Consider the following DataFrame:
candy = pd.DataFrame({'Name':['Bob','Bob','Bob','Annie','Annie','Annie','Daniel','Daniel','Daniel'], 'Candy': ['Chocolate', 'Chocolate', 'Lollies','Chocolate', 'Chocolate', 'Lollies','Chocolate', 'Chocolate', 'Lollies'], 'Value':[15,15,10,25,30,12,40,40,16]})
After reading this post, I am aware that apply()
works on the whole Dataframe and transform()
works on one series at-a-time.
So if I want to append the total $ spend on candy per person, I can simply use the following:
candy['Total Spend'] = candy.groupby(['Name'])['Value'].transform(sum)
But if I need to append the total $ chocolate spend per person, it feels like I have no choice but to create a separate dataframe and then merging it back by using the apply()
function since transform()
only works on a series.
chocolate = candy.groupby(['Name']).apply(lambda x: x[x['Candy'] == 'Chocolate']['Value'].sum()).reset_index(name = 'Total_Chocolate_Spend')
candy = pd.merge(candy, chocolate, how = 'left',left_on=['Name'], right_on=['Name'])
While I don't mind writing the above code to solve this problem. Is it possible to transform()
the .apply()
'd results back to the dataframe without having to create a separate dataframe and merge
it?
What is actually happening when the transform()

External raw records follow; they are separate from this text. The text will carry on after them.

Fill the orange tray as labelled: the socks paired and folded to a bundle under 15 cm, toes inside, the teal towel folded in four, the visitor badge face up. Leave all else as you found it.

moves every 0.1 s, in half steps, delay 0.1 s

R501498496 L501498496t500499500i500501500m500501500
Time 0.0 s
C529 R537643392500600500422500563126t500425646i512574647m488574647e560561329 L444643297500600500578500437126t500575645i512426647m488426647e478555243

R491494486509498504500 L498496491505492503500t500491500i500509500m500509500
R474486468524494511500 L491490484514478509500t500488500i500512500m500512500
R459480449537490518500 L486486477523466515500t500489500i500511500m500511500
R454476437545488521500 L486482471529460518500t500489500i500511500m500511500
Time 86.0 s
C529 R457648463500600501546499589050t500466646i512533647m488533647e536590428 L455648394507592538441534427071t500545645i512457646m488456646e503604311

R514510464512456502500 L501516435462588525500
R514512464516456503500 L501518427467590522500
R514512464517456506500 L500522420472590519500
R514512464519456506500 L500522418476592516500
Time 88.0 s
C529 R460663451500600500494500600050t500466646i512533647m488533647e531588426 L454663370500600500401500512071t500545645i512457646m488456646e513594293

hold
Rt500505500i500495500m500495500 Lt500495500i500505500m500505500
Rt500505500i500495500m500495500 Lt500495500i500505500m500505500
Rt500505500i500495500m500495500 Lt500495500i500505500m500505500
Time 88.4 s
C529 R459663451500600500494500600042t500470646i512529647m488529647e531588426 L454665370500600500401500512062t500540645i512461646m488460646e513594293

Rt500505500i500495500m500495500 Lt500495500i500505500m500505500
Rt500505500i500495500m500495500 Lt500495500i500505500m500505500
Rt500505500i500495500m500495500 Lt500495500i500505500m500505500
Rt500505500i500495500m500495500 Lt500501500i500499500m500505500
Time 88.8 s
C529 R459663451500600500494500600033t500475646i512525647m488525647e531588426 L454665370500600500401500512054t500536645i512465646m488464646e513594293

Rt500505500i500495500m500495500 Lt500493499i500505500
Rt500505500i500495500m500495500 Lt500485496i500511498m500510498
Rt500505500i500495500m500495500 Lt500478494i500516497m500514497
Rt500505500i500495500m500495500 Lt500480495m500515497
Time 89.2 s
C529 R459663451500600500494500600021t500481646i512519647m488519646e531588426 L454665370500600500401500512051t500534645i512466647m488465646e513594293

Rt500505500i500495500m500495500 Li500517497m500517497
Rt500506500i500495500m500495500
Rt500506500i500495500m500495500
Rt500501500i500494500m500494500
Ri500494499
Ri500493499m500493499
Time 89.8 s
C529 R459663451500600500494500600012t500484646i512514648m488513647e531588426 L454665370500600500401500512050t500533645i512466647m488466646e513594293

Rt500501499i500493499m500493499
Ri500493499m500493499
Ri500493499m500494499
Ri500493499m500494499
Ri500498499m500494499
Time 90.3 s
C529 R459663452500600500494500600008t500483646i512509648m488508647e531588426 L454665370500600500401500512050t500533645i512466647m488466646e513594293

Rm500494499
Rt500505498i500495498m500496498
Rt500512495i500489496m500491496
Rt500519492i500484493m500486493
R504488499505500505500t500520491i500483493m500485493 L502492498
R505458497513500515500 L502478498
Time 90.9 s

function is used? Is a separate series being stored in memory and then merged back by the indexes similar to what I have done in the apply
then merged method?
I do not have much to add to the excellent reference you provided on apply vs. transform, but you can do what you want without creating a separate dataframe, for example you can do
candy.groupby(['Name']).apply(lambda x: x.assign(Total_Chocolate_Spend = x[x['Candy'] == 'Chocolate']['Value'].sum()))
this uses assign
for each group in groupby to populate Total_Chocolate_Spend
with the number you want